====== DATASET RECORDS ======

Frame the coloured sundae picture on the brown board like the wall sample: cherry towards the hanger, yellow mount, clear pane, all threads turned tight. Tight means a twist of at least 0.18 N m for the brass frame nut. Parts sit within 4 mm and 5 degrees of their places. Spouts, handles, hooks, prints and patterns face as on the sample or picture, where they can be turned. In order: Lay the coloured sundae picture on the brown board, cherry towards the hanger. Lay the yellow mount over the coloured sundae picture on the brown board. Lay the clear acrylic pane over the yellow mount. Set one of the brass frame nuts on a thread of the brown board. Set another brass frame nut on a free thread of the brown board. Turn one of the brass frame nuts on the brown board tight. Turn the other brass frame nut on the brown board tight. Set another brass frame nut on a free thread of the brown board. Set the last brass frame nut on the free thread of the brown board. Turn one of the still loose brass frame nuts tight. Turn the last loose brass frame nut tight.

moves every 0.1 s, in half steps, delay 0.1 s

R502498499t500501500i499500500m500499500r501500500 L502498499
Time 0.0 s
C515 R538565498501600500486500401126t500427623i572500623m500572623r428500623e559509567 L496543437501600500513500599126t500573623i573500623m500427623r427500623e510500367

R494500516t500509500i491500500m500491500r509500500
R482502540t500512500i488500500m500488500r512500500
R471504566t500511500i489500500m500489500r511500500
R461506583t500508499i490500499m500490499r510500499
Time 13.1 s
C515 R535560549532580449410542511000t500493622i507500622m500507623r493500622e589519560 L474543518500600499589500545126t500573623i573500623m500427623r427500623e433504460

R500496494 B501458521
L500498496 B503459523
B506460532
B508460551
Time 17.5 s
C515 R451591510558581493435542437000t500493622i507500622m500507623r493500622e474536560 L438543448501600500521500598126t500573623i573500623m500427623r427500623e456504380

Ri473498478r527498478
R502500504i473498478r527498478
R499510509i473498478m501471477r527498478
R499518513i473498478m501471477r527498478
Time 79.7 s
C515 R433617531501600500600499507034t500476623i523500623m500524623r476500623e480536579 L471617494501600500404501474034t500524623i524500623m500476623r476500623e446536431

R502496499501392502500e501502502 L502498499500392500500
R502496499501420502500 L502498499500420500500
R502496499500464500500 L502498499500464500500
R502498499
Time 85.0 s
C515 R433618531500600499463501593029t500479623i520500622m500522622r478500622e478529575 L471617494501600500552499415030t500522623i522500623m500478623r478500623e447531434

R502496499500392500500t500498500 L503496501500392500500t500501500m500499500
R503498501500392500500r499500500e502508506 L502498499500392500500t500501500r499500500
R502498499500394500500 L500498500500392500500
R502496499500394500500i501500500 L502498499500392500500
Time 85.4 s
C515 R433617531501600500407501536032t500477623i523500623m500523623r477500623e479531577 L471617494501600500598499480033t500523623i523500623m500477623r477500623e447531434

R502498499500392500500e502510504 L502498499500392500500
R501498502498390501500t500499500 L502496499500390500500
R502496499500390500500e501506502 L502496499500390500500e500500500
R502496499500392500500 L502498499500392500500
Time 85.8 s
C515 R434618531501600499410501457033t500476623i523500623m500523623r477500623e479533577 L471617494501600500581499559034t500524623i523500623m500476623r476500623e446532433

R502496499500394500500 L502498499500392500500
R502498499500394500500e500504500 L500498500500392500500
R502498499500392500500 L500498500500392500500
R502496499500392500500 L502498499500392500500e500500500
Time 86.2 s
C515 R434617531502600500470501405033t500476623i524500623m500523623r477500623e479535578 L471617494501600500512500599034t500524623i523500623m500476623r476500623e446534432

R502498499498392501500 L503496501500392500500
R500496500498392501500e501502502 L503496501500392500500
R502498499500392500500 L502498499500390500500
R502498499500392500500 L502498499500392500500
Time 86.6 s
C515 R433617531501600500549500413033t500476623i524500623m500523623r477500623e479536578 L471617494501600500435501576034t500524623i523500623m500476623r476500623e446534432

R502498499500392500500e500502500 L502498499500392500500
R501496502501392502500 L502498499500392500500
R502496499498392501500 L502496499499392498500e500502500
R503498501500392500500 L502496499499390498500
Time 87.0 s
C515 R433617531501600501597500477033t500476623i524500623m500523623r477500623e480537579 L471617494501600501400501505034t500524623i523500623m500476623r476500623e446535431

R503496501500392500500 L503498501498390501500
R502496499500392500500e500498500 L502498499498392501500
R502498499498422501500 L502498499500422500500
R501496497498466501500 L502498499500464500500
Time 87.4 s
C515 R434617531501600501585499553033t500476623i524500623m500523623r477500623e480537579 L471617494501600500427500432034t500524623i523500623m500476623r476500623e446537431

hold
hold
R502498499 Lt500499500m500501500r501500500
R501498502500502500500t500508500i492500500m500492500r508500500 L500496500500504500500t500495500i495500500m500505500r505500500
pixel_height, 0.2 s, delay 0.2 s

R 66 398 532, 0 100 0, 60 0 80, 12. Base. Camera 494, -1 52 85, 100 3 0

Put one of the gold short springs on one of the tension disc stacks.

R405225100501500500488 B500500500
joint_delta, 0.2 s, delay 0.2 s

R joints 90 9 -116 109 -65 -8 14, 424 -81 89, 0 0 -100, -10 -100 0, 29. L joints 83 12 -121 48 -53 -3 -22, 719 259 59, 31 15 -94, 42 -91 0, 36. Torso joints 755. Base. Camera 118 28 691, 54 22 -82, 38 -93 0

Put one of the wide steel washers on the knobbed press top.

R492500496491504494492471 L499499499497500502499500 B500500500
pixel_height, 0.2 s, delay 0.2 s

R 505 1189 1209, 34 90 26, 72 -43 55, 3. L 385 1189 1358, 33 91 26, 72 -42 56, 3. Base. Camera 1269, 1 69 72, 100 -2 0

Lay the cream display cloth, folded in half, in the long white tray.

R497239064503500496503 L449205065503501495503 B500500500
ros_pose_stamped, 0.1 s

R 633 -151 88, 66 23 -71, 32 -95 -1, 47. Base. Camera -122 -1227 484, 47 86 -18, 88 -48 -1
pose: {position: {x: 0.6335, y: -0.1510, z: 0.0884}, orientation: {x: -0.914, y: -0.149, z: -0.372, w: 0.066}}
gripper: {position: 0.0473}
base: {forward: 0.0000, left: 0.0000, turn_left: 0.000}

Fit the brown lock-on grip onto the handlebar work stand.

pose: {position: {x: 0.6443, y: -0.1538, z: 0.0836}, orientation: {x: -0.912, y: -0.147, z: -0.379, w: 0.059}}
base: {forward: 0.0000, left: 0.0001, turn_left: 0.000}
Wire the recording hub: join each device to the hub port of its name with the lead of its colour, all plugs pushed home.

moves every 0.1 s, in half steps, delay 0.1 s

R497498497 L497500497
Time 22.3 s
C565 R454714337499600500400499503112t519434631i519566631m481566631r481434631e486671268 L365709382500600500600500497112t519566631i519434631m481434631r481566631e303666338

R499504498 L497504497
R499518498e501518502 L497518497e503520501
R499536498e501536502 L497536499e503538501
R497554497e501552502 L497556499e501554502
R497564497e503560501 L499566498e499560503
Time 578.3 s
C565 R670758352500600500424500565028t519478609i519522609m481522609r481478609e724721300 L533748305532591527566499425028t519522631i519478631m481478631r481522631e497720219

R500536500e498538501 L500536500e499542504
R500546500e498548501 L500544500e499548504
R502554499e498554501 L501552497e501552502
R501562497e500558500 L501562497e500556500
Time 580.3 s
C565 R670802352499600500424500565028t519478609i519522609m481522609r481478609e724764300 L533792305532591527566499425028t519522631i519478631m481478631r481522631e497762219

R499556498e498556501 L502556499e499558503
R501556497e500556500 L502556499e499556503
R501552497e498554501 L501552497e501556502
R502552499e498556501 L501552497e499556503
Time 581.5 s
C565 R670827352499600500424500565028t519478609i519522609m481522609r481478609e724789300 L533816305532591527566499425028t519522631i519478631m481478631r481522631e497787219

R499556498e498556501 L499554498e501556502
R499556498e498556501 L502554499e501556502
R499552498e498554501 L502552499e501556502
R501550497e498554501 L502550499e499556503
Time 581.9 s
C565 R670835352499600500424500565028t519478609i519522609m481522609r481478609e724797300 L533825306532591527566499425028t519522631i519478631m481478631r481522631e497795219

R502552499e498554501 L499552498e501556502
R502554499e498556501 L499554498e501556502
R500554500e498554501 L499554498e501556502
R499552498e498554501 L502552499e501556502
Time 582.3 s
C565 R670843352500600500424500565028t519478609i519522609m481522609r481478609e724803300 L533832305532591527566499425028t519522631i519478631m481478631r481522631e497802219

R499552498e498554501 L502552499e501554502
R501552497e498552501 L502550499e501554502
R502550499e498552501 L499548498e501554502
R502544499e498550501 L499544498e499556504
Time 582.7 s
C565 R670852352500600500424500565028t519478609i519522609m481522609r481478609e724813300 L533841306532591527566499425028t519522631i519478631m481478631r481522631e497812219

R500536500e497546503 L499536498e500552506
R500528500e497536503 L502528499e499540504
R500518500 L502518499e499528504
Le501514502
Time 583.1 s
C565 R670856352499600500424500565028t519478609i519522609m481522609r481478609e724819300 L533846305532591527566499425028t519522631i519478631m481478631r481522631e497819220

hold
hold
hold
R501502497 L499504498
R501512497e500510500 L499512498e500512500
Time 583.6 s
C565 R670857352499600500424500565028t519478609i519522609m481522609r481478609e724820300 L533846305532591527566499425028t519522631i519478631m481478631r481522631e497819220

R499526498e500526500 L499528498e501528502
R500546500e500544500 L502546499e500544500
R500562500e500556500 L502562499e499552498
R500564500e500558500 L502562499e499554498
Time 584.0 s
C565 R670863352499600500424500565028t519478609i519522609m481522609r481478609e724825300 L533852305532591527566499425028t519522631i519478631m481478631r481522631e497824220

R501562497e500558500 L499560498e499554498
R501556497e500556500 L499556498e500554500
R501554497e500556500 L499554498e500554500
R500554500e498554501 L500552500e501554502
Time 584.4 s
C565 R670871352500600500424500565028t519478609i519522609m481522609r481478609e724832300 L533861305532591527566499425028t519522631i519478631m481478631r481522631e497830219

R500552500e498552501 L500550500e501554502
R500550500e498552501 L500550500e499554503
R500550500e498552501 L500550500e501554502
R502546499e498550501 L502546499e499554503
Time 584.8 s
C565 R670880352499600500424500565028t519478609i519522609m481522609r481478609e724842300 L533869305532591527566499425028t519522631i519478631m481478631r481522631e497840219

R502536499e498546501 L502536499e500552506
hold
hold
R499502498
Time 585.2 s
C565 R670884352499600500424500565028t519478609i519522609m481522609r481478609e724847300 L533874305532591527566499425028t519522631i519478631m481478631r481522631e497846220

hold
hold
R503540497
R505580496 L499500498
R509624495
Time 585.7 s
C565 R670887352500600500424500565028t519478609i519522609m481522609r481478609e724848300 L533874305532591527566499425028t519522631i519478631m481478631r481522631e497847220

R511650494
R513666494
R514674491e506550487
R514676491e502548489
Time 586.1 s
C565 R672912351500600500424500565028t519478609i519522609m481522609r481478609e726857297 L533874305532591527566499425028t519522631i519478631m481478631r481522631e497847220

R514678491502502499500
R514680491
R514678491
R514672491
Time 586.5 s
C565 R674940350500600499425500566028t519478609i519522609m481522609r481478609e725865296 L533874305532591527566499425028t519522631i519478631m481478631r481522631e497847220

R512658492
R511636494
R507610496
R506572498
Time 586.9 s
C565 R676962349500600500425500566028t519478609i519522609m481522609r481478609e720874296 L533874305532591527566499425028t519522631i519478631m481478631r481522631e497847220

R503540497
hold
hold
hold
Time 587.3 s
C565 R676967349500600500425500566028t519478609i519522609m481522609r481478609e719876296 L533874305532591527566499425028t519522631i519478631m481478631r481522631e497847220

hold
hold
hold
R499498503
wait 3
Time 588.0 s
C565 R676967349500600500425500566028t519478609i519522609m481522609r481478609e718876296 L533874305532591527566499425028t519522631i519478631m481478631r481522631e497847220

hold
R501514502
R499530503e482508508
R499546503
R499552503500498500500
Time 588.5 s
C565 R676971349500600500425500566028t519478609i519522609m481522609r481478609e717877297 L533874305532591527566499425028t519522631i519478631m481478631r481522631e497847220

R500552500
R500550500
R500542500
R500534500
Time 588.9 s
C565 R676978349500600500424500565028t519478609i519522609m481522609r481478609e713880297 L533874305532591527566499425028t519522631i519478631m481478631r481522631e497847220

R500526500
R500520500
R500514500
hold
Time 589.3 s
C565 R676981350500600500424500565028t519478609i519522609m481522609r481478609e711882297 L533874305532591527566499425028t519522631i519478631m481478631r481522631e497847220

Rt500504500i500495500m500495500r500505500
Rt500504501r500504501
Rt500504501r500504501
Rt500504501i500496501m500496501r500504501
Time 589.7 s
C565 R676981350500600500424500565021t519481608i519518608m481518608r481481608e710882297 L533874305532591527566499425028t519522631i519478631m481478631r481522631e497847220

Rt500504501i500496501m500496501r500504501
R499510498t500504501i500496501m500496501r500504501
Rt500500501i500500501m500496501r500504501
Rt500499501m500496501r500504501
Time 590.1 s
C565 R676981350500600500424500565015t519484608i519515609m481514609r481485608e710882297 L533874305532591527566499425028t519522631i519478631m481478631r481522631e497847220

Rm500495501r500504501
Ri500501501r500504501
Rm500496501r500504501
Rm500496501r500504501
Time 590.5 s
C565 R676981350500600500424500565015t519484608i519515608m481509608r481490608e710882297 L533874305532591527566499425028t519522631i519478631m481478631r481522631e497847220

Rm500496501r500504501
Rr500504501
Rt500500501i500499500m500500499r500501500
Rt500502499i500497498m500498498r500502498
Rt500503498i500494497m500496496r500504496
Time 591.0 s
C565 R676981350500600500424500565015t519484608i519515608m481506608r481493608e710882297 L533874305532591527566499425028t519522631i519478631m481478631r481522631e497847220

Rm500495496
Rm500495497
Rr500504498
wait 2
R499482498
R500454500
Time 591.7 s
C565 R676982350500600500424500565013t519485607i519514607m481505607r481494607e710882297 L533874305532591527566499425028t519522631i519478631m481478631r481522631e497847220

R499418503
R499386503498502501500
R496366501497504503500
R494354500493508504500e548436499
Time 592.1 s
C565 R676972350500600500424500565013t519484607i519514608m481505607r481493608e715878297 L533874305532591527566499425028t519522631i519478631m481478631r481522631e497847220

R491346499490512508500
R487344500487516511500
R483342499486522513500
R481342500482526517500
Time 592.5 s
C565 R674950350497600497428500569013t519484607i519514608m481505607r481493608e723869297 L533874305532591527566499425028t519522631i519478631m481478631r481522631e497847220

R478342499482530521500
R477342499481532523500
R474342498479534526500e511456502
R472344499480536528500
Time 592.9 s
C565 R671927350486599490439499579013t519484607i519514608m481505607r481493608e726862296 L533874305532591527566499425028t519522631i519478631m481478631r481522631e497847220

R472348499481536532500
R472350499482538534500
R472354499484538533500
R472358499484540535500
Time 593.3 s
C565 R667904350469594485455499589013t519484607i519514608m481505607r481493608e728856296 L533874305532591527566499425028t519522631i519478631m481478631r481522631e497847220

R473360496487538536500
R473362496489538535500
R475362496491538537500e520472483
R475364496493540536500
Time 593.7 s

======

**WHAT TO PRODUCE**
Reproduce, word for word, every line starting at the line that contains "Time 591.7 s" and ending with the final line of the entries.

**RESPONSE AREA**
Time 591.7 s
C565 R676982350500600500424500565013t519485607i519514607m481505607r481494607e710882297 L533874305532591527566499425028t519522631i519478631m481478631r481522631e497847220

R499418503
R499386503498502501500
R496366501497504503500
R494354500493508504500e548436499
Time 592.1 s
C565 R676972350500600500424500565013t519484607i519514608m481505607r481493608e715878297 L533874305532591527566499425028t519522631i519478631m481478631r481522631e497847220

R491346499490512508500
R487344500487516511500
R483342499486522513500
R481342500482526517500
Time 592.5 s
C565 R674950350497600497428500569013t519484607i519514608m481505607r481493608e723869297 L533874305532591527566499425028t519522631i519478631m481478631r481522631e497847220

R478342499482530521500
R477342499481532523500
R474342498479534526500e511456502
R472344499480536528500
Time 592.9 s
C565 R671927350486599490439499579013t519484607i519514608m481505607r481493608e726862296 L533874305532591527566499425028t519522631i519478631m481478631r481522631e497847220

R472348499481536532500
R472350499482538534500
R472354499484538533500
R472358499484540535500
Time 593.3 s
C565 R667904350469594485455499589013t519484607i519514608m481505607r481493608e728856296 L533874305532591527566499425028t519522631i519478631m481478631r481522631e497847220

R473360496487538536500
R473362496489538535500
R475362496491538537500e520472483
R475364496493540536500
Time 593.7 s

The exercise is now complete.